Even though it would appear that based on public policy and other legal considerations, there is argument to be made in favour of wrongful life claims. In the Stewart case, Acting Judge Snyders commented on the fact that while counsel acting on behalf of the Stewarts had put forward an argument that the Constitution does recognise wrongful life claims, these arguments were not elaborated on.

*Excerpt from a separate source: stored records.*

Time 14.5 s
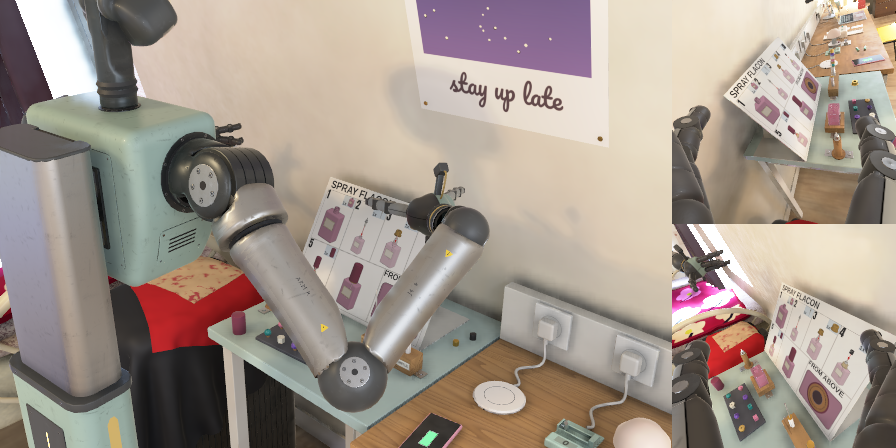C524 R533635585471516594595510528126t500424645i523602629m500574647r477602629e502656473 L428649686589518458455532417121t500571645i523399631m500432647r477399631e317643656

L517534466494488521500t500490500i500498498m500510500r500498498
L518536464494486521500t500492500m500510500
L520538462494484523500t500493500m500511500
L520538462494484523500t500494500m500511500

Section 11 of the Constitution enshrines each South African’s right to dignity. This can be read in conjunction with section 28(2) of the Constitution, whereby the best interests of a minor child are paramount in every matter concerning the child. Therefore, where a disabled child is involved, not only must the child’s dignity be protected, but the court must ensure that the best interests of the minor are upheld. In addition to the Constitution, section 8(1) of the Children’s Act 38 of 2005 specifically states that the rights provided to a child under the Children’s Act should be used to supplement the rights provided to a child in terms of the Bill of Rights. The importance of taking a child’s disability into account when making decisions affecting a child with disabilities is clear in terms of section 6(2)(f) of the Children’s Act, as all proceedings must take into account the child’s disabilities and create an enabling environment. Furthermore, section 7(1)(i) indicates that a child’s disability is a factor to take into consideration when determining the best interests of the child. The court cannot ignore these factors when called upon to make a decision regarding a wrongful life claim, but an argument in this regard must be placed before the court.

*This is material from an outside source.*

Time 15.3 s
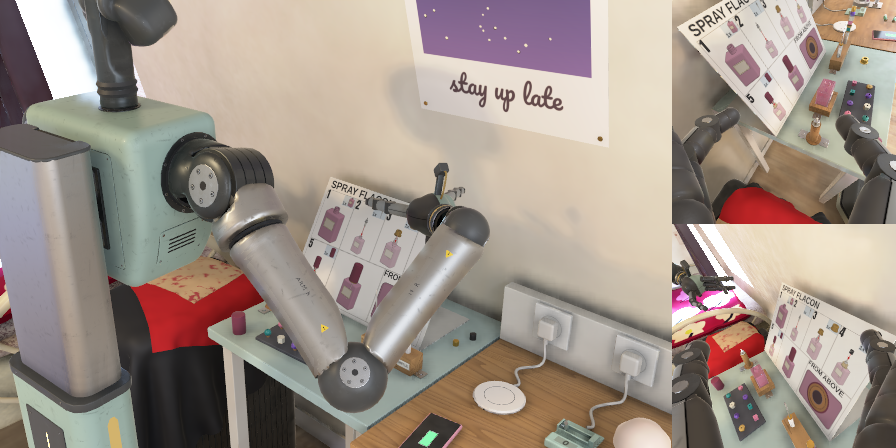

The distinction between wrongful pregnancy, wrongful birth and wrongful life cases is clear. In South Africa, the current law, as decided upon by the Supreme Court of Appeal, is that South Africa does not recognise claims for wrongful life. In order to alter the position, this claim will have to be challenged in the Supreme Court of Appeal or in the Constitutional Court. This may become a possibility in the future.
Internationally, wrongful life suits are recognised in various jurisdictions such as Holland, Israel and certain legal jurisdictions of the United States. Although South Africa does not currently recognise wrongful life suits, should a compelling argument be made to the correct court, there is a possibility that with a change in public policy incorporated with the legislation, the status of wrongful life claims could change.

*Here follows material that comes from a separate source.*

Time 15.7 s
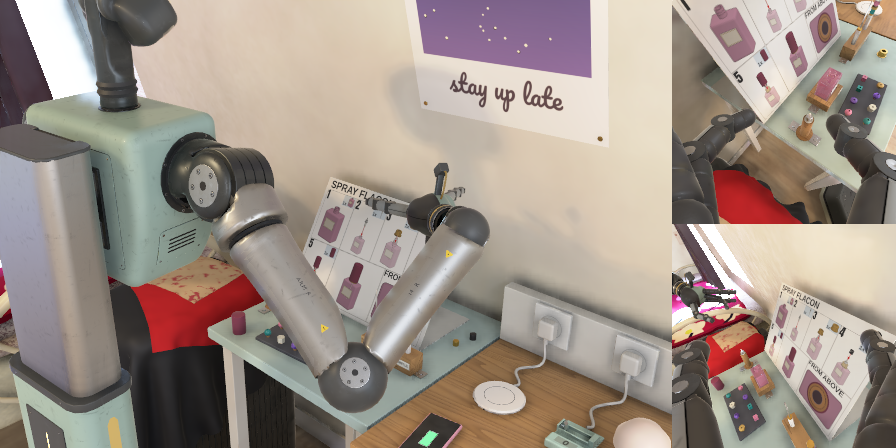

While it is an unthinkable concept to many that a parent should have to argue that their child should never have been born, for those who are unable to afford the special treatment, schooling, medical and day-to-day expenses required by a disabled child, it may indeed be a necessary evil. Medical practitioners should be aware of the consequences of not properly diagnosing and informing a pregnant woman of the possible disabilities her child may have and should aim to keep proper checks in place to prevent resultant claims.